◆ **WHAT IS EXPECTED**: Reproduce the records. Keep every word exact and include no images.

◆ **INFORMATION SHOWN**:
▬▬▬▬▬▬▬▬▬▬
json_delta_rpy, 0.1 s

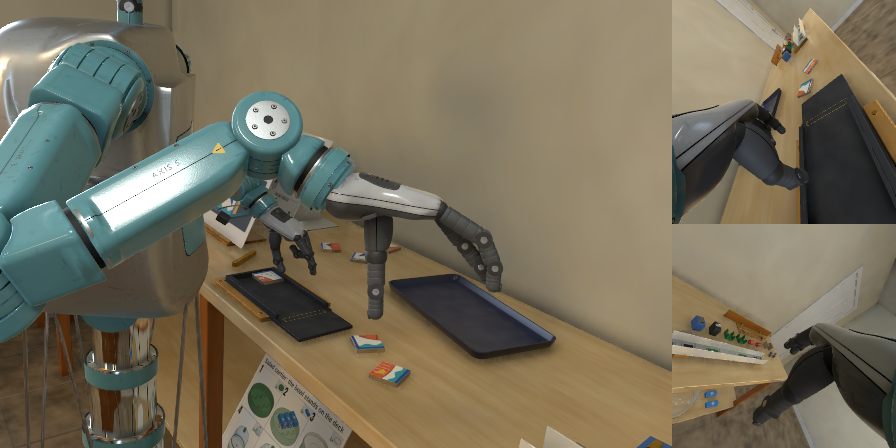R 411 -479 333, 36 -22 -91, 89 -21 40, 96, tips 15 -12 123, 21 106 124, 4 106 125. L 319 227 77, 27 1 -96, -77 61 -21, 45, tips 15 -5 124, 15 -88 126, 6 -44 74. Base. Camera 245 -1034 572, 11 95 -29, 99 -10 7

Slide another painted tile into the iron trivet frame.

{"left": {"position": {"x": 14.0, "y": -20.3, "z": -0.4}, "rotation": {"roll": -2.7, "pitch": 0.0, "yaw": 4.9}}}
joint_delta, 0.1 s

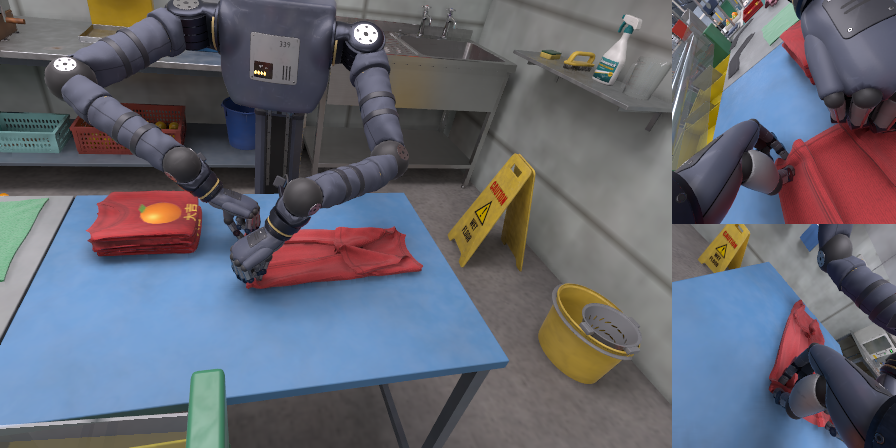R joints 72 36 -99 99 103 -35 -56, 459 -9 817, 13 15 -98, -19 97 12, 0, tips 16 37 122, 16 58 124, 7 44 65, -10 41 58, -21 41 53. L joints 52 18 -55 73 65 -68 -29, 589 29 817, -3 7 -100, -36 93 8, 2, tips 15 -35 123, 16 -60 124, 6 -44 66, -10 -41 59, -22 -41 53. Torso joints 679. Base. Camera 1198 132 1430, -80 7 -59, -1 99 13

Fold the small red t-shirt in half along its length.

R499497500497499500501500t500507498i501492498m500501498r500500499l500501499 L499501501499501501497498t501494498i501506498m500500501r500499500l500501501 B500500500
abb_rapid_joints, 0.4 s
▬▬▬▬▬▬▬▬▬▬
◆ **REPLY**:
json_delta_rpy, 0.1 s

R 411 -479 333, 36 -22 -91, 89 -21 40, 96, tips 15 -12 123, 21 106 124, 4 106 125. L 319 227 77, 27 1 -96, -77 61 -21, 45, tips 15 -5 124, 15 -88 126, 6 -44 74. Base. Camera 245 -1034 572, 11 95 -29, 99 -10 7

Slide another painted tile into the iron trivet frame.

{"left": {"position": {"x": 14.0, "y": -20.3, "z": -0.4}, "rotation": {"roll": -2.7, "pitch": 0.0, "yaw": 4.9}}}
joint_delta, 0.1 s

R joints 72 36 -99 99 103 -35 -56, 459 -9 817, 13 15 -98, -19 97 12, 0, tips 16 37 122, 16 58 124, 7 44 65, -10 41 58, -21 41 53. L joints 52 18 -55 73 65 -68 -29, 589 29 817, -3 7 -100, -36 93 8, 2, tips 15 -35 123, 16 -60 124, 6 -44 66, -10 -41 59, -22 -41 53. Torso joints 679. Base. Camera 1198 132 1430, -80 7 -59, -1 99 13

Fold the small red t-shirt in half along its length.

R499497500497499500501500t500507498i501492498m500501498r500500499l500501499 L499501501499501501497498t501494498i501506498m500500501r500499500l500501501 B500500500
abb_rapid_joints, 0.4 s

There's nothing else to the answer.